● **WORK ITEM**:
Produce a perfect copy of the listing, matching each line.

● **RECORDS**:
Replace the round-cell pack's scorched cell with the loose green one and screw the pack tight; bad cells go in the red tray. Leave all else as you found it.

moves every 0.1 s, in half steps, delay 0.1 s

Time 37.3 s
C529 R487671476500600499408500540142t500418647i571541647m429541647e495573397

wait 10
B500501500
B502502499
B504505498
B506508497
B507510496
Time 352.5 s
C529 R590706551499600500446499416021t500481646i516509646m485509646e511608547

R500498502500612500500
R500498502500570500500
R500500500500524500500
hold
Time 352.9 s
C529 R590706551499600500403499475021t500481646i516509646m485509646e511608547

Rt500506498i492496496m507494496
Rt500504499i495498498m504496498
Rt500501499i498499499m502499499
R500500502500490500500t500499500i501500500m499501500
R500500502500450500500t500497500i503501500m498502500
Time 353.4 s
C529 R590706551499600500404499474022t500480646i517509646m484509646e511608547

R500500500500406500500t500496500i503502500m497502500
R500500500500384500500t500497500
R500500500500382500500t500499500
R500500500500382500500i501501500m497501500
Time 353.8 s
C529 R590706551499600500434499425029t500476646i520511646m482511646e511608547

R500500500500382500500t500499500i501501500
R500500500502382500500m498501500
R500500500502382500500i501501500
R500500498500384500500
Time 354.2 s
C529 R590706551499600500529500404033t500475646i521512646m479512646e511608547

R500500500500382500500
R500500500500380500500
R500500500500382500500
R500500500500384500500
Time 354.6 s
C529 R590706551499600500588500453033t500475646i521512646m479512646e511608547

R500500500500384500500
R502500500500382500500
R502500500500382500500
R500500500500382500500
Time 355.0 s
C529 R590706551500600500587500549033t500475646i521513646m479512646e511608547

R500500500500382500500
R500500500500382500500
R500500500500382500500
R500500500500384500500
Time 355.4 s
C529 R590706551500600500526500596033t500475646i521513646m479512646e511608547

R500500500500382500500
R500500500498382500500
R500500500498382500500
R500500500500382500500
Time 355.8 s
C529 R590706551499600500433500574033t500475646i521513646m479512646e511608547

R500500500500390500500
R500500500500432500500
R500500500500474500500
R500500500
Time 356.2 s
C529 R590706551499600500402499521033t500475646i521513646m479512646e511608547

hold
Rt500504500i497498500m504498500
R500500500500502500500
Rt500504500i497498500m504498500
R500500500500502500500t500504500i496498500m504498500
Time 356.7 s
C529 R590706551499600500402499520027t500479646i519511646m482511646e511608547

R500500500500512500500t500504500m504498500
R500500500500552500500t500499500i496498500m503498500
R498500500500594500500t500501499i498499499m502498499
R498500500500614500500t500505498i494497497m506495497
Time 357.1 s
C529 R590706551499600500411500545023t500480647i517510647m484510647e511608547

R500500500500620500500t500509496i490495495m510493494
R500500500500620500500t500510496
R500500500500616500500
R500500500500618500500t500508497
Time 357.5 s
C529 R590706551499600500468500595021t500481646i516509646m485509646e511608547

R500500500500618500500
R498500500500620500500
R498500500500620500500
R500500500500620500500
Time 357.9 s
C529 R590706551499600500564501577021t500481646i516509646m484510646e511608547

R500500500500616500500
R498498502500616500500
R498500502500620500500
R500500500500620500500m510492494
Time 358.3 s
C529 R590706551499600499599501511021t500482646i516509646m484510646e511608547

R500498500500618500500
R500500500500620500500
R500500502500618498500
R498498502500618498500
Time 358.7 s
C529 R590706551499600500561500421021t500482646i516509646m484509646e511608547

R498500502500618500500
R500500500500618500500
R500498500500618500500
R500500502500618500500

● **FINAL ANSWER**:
Replace the round-cell pack's scorched cell with the loose green one and screw the pack tight; bad cells go in the red tray. Leave all else as you found it.

moves every 0.1 s, in half steps, delay 0.1 s

Time 37.3 s
C529 R487671476500600499408500540142t500418647i571541647m429541647e495573397

wait 10
B500501500
B502502499
B504505498
B506508497
B507510496
Time 352.5 s
C529 R590706551499600500446499416021t500481646i516509646m485509646e511608547

R500498502500612500500
R500498502500570500500
R500500500500524500500
hold
Time 352.9 s
C529 R590706551499600500403499475021t500481646i516509646m485509646e511608547

Rt500506498i492496496m507494496
Rt500504499i495498498m504496498
Rt500501499i498499499m502499499
R500500502500490500500t500499500i501500500m499501500
R500500502500450500500t500497500i503501500m498502500
Time 353.4 s
C529 R590706551499600500404499474022t500480646i517509646m484509646e511608547

R500500500500406500500t500496500i503502500m497502500
R500500500500384500500t500497500
R500500500500382500500t500499500
R500500500500382500500i501501500m497501500
Time 353.8 s
C529 R590706551499600500434499425029t500476646i520511646m482511646e511608547

R500500500500382500500t500499500i501501500
R500500500502382500500m498501500
R500500500502382500500i501501500
R500500498500384500500
Time 354.2 s
C529 R590706551499600500529500404033t500475646i521512646m479512646e511608547

R500500500500382500500
R500500500500380500500
R500500500500382500500
R500500500500384500500
Time 354.6 s
C529 R590706551499600500588500453033t500475646i521512646m479512646e511608547

R500500500500384500500
R502500500500382500500
R502500500500382500500
R500500500500382500500
Time 355.0 s
C529 R590706551500600500587500549033t500475646i521513646m479512646e511608547

R500500500500382500500
R500500500500382500500
R500500500500382500500
R500500500500384500500
Time 355.4 s
C529 R590706551500600500526500596033t500475646i521513646m479512646e511608547

R500500500500382500500
R500500500498382500500
R500500500498382500500
R500500500500382500500
Time 355.8 s
C529 R590706551499600500433500574033t500475646i521513646m479512646e511608547

R500500500500390500500
R500500500500432500500
R500500500500474500500
R500500500
Time 356.2 s
C529 R590706551499600500402499521033t500475646i521513646m479512646e511608547

hold
Rt500504500i497498500m504498500
R500500500500502500500
Rt500504500i497498500m504498500
R500500500500502500500t500504500i496498500m504498500
Time 356.7 s
C529 R590706551499600500402499520027t500479646i519511646m482511646e511608547

R500500500500512500500t500504500m504498500
R500500500500552500500t500499500i496498500m503498500
R498500500500594500500t500501499i498499499m502498499
R498500500500614500500t500505498i494497497m506495497
Time 357.1 s
C529 R590706551499600500411500545023t500480647i517510647m484510647e511608547

R500500500500620500500t500509496i490495495m510493494
R500500500500620500500t500510496
R500500500500616500500
R500500500500618500500t500508497
Time 357.5 s
C529 R590706551499600500468500595021t500481646i516509646m485509646e511608547

R500500500500618500500
R498500500500620500500
R498500500500620500500
R500500500500620500500
Time 357.9 s
C529 R590706551499600500564501577021t500481646i516509646m484510646e511608547

R500500500500616500500
R498498502500616500500
R498500502500620500500
R500500500500620500500m510492494
Time 358.3 s
C529 R590706551499600499599501511021t500482646i516509646m484510646e511608547

R500498500500618500500
R500500500500620500500
R500500502500618498500
R498498502500618498500
Time 358.7 s
C529 R590706551499600500561500421021t500482646i516509646m484509646e511608547

R498500502500618500500
R500500500500618500500
R500498500500618500500
R500500502500618500500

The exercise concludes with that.